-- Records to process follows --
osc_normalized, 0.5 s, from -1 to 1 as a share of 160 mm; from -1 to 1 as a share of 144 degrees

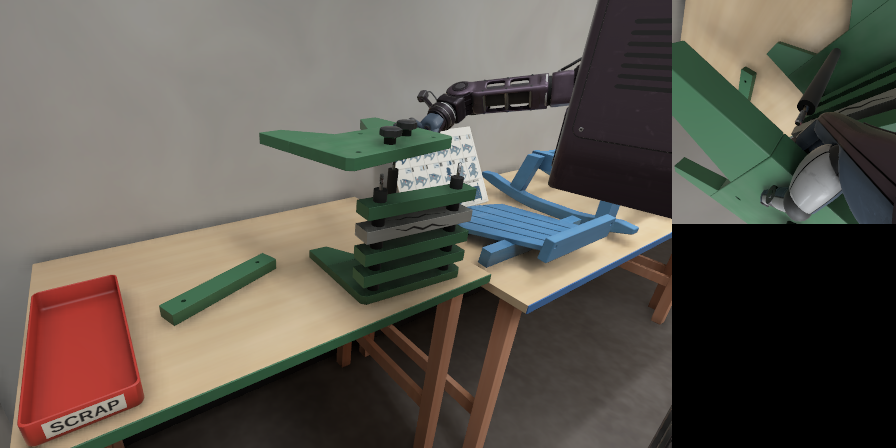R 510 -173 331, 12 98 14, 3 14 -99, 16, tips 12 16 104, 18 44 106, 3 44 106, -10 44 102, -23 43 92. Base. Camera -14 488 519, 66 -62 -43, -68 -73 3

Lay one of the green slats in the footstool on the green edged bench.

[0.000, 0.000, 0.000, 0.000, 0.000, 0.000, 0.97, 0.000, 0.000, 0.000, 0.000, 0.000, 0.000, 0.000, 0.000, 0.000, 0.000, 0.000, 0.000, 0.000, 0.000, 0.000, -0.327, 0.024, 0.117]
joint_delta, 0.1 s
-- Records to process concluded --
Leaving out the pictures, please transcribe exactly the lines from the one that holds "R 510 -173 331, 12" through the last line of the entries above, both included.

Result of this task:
R 510 -173 331, 12 98 14, 3 14 -99, 16, tips 12 16 104, 18 44 106, 3 44 106, -10 44 102, -23 43 92. Base. Camera -14 488 519, 66 -62 -43, -68 -73 3

Lay one of the green slats in the footstool on the green edged bench.

[0.000, 0.000, 0.000, 0.000, 0.000, 0.000, 0.97, 0.000, 0.000, 0.000, 0.000, 0.000, 0.000, 0.000, 0.000, 0.000, 0.000, 0.000, 0.000, 0.000, 0.000, 0.000, -0.327, 0.024, 0.117]
joint_delta, 0.1 s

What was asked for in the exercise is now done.